Frequently asked questions
Short answers to the questions this explainer raises.
- What is Kato?
- Kato is a governed product intelligence layer for supplements and other complex health products. It sits directly between what a shopper actually means and what a commerce catalog contains, so recommendations rest on reviewed evidence instead of marketing copy and product titles.
- How does Kato's three-pillar architecture work?
- Kato separates three concerns that general-purpose systems usually merge: governed knowledge (structured facts about ingredients, health claims, and safety), universal product intelligence (what the market offers, read through connections such as Shopify partner APIs), and merchant intelligence (a single operator's private information). The relationship runs one way, so Kato's universal understanding never depends on any one merchant's private operational data.
- Why does Kato understand far more products than it recommends?
- Understanding a product and earning permission to recommend it are two separate gates. In testing across real Shopify catalogs, Kato reached 73.7% product-level understanding but only about 9.1% verified governed fit for a specific shopper need. That gap is the architecture working as designed, because recognizing a bottle of vitamins is not the same as proving it works or responsibly telling someone to take it.
- What does 'nothing autopublishes' mean?
- New knowledge only enters Kato through a reviewer-gated process that requires evidence quality, clear provenance, safety context, and human approval. Nothing is added by scraping the web and nothing publishes itself, so Kato can distinguish what it recognizes, what the evidence supports, what it can safely conclude, and what remains uncertain.
- How does Kato handle hard constraints like 'no melatonin'?
- Kato's language intelligence converts natural shopper language, such as wanting something for sleep without melatonin, into structured intent, preferences, and non-negotiable constraints. On its strict testing benchmarks Kato recorded 0% hard constraint violations, escalated to safety protocols 100% of the time when required, and chose to abstain rather than guess in 96% of the cases where it should.

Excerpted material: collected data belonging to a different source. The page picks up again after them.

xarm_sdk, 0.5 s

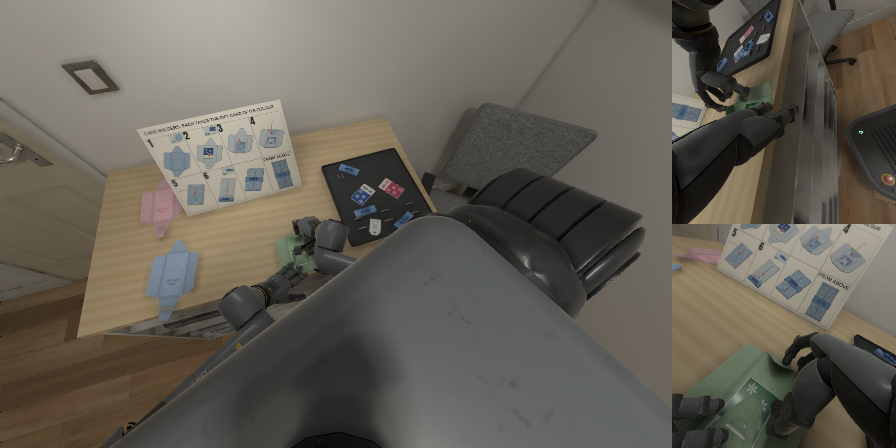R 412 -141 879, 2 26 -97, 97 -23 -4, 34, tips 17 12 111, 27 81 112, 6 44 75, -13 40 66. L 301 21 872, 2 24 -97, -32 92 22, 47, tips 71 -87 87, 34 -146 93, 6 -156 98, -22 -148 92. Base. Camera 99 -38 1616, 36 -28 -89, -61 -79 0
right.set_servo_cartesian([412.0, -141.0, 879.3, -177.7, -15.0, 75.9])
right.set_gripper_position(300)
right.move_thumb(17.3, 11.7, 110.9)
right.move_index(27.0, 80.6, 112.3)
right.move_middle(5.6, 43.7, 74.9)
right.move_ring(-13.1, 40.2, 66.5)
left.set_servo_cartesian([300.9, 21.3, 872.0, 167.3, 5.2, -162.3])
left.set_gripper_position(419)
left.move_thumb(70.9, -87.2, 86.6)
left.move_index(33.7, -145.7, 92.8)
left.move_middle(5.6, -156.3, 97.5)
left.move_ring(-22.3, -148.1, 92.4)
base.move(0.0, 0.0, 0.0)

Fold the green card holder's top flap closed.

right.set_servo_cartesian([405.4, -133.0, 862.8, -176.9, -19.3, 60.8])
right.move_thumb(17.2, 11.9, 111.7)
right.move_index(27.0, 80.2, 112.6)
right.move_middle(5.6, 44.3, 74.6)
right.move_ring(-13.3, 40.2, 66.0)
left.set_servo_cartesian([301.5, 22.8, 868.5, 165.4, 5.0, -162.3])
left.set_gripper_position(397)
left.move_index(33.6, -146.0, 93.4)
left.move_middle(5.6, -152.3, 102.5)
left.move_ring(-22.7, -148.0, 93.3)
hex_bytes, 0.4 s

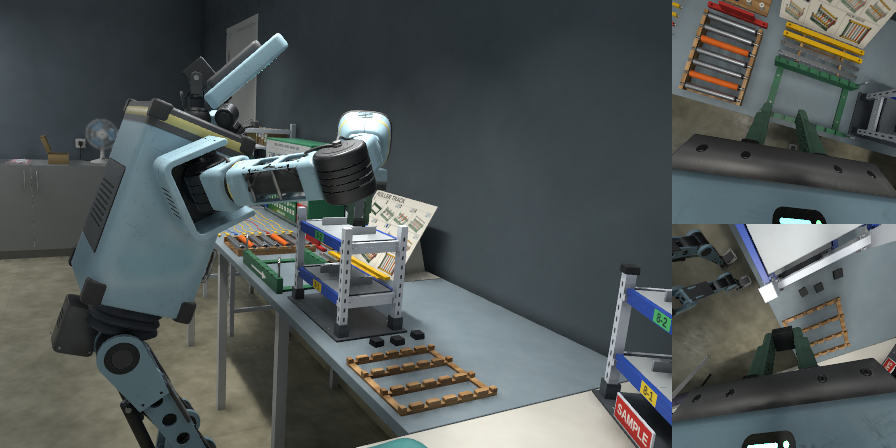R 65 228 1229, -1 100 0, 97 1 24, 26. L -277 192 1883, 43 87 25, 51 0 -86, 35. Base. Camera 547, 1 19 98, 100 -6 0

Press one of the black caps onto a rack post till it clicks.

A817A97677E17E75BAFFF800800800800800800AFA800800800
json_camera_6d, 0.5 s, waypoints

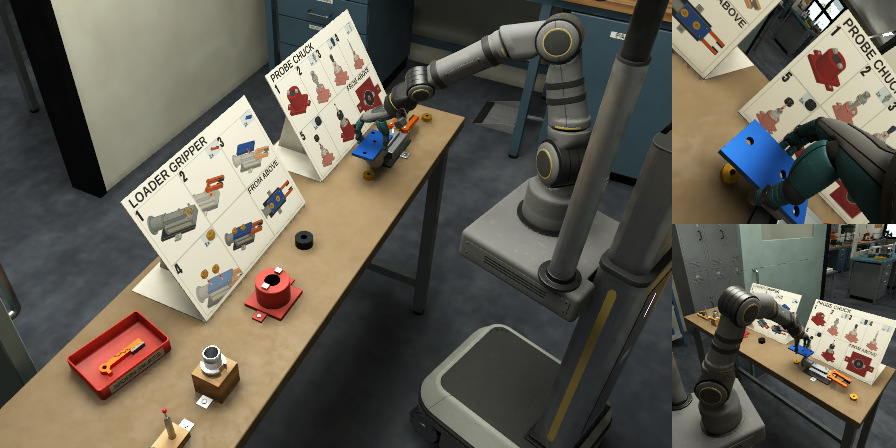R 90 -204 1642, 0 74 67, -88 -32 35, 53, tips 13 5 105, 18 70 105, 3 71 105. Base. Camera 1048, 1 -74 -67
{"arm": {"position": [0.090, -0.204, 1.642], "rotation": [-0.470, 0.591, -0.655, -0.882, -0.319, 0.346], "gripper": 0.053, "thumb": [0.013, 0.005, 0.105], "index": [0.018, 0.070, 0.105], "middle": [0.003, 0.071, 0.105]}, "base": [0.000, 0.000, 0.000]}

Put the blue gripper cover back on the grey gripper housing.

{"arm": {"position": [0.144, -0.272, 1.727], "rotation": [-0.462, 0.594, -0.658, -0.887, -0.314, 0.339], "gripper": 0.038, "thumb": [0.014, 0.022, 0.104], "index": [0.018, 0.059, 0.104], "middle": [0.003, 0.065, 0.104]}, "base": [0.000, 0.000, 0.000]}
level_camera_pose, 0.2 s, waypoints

- What is agentic commerce, and why does it need an intelligence layer?
- Agentic commerce is shopping carried out by AI agents. In the emerging stack, shopper intent goes to an agent that checks a catalog and completes a transaction. In high-stakes categories like health and wellness that stack needs one more step, with intent routed through governed product intelligence before it ever reaches the catalog, so agents can recommend with a defensible basis rather than on commercial signals alone.
- Where does Kato stand today?
- The proof of concept is running: 51 core canonical ingredients, 65 ingredient forms, 63 strictly published governed statements, and 548 benchmarked Shopify catalog product cards. Kato measures not only how often it answers, but whether its decisions are better and safer, with every decision built to be explainable and traceable.